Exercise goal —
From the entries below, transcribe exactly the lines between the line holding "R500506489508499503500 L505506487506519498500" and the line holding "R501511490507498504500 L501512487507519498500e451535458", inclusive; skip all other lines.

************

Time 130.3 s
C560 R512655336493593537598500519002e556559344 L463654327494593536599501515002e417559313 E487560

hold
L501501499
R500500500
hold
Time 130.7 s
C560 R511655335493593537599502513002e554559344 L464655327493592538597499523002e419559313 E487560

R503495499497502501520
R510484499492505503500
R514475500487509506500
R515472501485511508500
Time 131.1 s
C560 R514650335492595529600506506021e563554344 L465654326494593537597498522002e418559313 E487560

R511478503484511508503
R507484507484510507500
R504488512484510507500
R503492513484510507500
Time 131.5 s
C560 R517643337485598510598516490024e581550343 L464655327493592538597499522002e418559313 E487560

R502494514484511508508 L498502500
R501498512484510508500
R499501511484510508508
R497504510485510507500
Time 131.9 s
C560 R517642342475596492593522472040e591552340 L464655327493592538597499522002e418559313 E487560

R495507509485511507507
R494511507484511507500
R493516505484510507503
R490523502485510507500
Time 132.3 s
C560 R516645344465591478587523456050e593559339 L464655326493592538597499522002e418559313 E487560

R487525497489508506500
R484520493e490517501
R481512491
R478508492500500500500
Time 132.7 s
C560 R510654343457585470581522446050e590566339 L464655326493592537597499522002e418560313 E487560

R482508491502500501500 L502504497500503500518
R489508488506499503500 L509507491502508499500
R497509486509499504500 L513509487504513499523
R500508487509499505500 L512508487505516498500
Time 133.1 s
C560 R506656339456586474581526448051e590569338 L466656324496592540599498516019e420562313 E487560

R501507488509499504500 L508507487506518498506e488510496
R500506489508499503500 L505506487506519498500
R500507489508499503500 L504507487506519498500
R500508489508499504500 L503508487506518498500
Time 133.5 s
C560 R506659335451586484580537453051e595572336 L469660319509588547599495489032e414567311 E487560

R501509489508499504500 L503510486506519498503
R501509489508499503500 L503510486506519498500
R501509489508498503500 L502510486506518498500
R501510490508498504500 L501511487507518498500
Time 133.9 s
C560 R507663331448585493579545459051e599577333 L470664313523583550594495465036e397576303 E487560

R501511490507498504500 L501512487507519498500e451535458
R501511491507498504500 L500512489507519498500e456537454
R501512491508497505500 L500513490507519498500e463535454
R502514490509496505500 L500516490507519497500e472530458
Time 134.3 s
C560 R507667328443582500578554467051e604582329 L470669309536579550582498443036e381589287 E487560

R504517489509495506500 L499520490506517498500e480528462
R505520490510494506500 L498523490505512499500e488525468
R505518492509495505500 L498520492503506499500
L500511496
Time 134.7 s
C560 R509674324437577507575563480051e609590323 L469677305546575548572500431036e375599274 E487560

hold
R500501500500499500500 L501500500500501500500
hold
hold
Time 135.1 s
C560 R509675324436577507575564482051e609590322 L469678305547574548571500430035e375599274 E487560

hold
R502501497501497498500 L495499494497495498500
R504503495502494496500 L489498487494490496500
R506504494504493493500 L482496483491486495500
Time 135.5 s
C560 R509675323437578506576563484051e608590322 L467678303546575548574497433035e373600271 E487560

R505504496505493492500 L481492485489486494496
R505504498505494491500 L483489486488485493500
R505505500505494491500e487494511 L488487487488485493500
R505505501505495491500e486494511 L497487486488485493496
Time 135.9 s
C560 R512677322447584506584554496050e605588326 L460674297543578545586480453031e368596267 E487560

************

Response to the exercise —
R500506489508499503500 L505506487506519498500
R500507489508499503500 L504507487506519498500
R500508489508499504500 L503508487506518498500
Time 133.5 s
C560 R506659335451586484580537453051e595572336 L469660319509588547599495489032e414567311 E487560

R501509489508499504500 L503510486506519498503
R501509489508499503500 L503510486506519498500
R501509489508498503500 L502510486506518498500
R501510490508498504500 L501511487507518498500
Time 133.9 s
C560 R507663331448585493579545459051e599577333 L470664313523583550594495465036e397576303 E487560

R501511490507498504500 L501512487507519498500e451535458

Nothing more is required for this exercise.